亜里沙の足元にビショビショになって転がっていたチラシを、大興奮のナマエは拾い上げた。そしてかかげる。
そこにいたのは真っ白いご飯さんと、その上に艶やかに光る黄色いアイツ。


「スキノ屋のたまごかけごはん定食300円から200円に割引されてるよッ!!キャー!!帰り寄んなきゃっ」
「「「「そんだけかよ!!」」」」
「貴様らボンボン共には分かるまいこの喜び!いいもんっ私亜里沙ちゃんとだけ喜び分かち合うから!」
「ちょ」
「アンタらさっさと練習戻ってよね!」

亜里沙の肩を押しながらシャワー室の中へ入る。
メンバーのブツクサした声を扉のあちら側に聞きながら、私は彼女の耳元でささやいた。

「ふふっ…ごめんね」
「…」


亜里沙はサッと脳裏にナマエの妖しげな笑みを思い浮かべた。
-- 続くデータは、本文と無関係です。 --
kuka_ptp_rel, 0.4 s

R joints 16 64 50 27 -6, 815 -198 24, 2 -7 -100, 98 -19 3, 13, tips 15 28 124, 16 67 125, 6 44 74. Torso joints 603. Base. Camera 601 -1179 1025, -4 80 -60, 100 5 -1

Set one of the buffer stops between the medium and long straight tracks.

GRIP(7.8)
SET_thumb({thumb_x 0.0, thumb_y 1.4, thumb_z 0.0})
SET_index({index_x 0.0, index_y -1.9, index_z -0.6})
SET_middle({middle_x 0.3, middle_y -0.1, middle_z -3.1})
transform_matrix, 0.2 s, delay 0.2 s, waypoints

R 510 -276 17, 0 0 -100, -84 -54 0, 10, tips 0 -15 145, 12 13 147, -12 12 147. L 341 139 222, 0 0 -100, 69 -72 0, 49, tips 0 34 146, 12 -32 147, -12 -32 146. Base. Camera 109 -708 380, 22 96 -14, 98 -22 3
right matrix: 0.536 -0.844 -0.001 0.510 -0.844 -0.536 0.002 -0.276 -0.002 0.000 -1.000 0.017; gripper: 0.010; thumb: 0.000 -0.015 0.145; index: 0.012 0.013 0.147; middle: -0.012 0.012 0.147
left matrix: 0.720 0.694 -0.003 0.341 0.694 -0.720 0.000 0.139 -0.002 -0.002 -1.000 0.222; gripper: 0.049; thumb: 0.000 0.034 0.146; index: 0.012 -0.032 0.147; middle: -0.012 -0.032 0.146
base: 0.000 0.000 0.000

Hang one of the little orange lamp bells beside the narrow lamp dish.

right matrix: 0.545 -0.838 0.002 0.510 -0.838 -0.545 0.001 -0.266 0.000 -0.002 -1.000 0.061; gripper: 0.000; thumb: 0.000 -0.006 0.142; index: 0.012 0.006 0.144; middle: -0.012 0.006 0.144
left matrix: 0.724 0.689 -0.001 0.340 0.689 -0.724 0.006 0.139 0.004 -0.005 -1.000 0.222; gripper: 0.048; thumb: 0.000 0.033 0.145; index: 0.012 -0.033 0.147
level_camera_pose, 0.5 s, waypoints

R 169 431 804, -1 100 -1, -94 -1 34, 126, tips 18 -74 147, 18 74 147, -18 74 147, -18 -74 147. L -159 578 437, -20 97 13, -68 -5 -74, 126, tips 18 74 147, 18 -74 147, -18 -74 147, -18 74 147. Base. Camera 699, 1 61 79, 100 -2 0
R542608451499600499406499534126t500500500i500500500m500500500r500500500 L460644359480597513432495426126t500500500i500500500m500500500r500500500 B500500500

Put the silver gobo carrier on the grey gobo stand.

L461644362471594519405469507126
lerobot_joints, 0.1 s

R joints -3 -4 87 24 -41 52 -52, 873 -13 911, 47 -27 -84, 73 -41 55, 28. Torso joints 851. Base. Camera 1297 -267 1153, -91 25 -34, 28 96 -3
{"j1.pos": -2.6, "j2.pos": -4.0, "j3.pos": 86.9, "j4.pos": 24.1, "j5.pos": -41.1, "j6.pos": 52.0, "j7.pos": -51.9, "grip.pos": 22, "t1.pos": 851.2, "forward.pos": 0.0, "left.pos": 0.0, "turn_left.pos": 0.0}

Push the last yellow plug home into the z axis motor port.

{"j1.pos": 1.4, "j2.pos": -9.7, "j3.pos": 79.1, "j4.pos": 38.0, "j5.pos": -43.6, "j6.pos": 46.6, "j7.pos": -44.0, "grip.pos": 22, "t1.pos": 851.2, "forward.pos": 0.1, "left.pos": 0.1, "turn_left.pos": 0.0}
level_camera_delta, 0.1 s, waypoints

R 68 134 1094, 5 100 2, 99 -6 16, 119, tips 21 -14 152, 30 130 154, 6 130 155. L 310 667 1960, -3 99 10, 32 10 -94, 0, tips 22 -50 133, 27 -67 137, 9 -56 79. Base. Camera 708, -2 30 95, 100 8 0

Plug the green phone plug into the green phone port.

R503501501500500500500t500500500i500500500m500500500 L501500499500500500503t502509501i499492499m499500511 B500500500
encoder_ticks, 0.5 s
――まさかこいつ、私のたくらみに気付いてこんな阻止を?
だとしたら…こいつただのバカじゃない。
私はとんでもない奴を敵に回してしまったのかも…―――

「あー、下着透けちゃってる」
「は?」
「ごめん。私が指摘しなきゃ亜里沙ちゃんも恥ずかしがってドリンクかぶったりしなくてすんだのに、ね」
「…」
「だめだな私、人の間違いをすぐに指摘しちゃう癖直さないと。…また亜里沙ちゃんみたいにすごい照れ隠しに出る人に会ったら大変だもんね」
「…」
「でもテニス部の奴らに亜里沙ちゃんのスケスケの下着見られないで済むように努力したから今回の件は水に流してくれ!どうせシャワーあびることだし。うまい!わははは」
「……」
こいつ、生粋の馬鹿だわ

(あー卵かけごはん食べたい)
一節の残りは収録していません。